O preconceito atrasou sua graduação: demorou mais de dez anos para se tornar faixa preta, quando o usual é oito anos ou menos.

Mesmo assim, ela seguiu competindo. Venceu campeonatos brasileiros, sul-americanos, pan-americanos e mundiais, muitas vezes contra adversárias muito mais jovens. nesta quinta-feira (21), treina com meninas de 13 a 30 anos, que a veem como rival e referência. “Eu gosto que me tratem como adversária, não como ‘tia’. É isso o que me mantém evoluindo.”

‘NAQUELA LUTA, ESTAVA PRONTA PARA GANHAR’
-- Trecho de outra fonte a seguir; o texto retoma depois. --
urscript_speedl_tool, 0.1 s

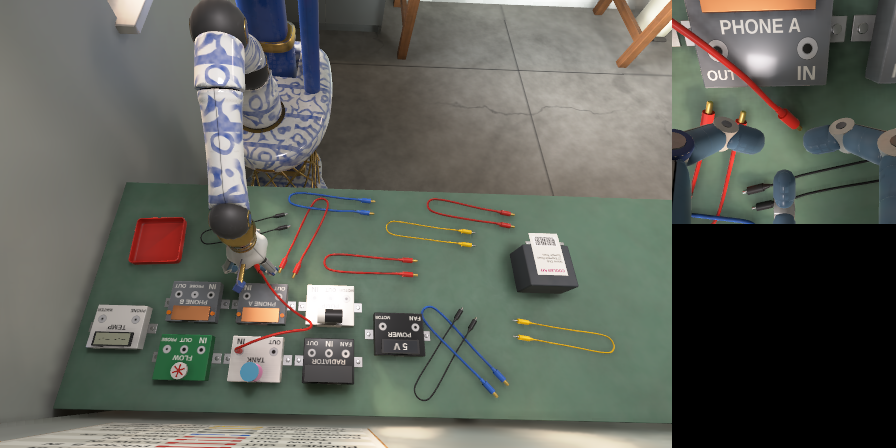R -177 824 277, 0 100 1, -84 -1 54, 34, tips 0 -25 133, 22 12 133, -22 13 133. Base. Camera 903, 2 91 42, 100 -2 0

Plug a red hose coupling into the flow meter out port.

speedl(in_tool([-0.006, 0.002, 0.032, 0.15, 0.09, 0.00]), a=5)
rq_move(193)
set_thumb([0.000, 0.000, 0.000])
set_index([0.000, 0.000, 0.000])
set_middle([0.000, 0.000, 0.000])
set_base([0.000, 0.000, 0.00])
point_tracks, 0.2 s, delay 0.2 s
A primeira vitória mundial de Jaqueline veio tardiamente —e justamente por isso teve um sabor especial. Ela já havia disputado o campeonato antes, chegando a um segundo lugar, mas a tão sonhada medalha de ouro só chegou em 2022, quando tinha 50 anos.

O torneio aconteceu em Las Vegas, um dos palcos mais prestigiados do jiu-jítsu. Sem patrocínio, ela e o marido bancaram todas as despesas para competir. No dia da final, Jaqueline entrou no tatame determinada a não deixar a luta nas mãos dos juízes.

Gosto de finalizar, para não ter dúvidas. Naquela luta, eu estava pronta para ganhar.Jaqueline Lima

A vitória coroou anos de treinos intensos, viagens custeadas do próprio bolso e enfrentamento de adversárias bem mais jovens. Naquele ano, ela e o marido conquistaram títulos mundiais no mesmo dia —um feito raro na história do esporte. “É uma sensação única estar no tatame com quem você ama e dividir a conquista.”

Apesar da importância, a conquista passou quase despercebida pela mídia e até pela cobertura do evento. Nenhum fotógrafo registrou o momento da premiação. Foi o marido quem tirou a foto que hoje simboliza aquele dia.

Para Jaqueline, o título foi a prova de que a idade e o gênero não limitam o potencial de quem treina com disciplina. “Se eu tivesse esperado ‘ficar boa’ para competir, talvez nunca tivesse subido naquele pódio. A gente só sabe se é capaz quando tenta.”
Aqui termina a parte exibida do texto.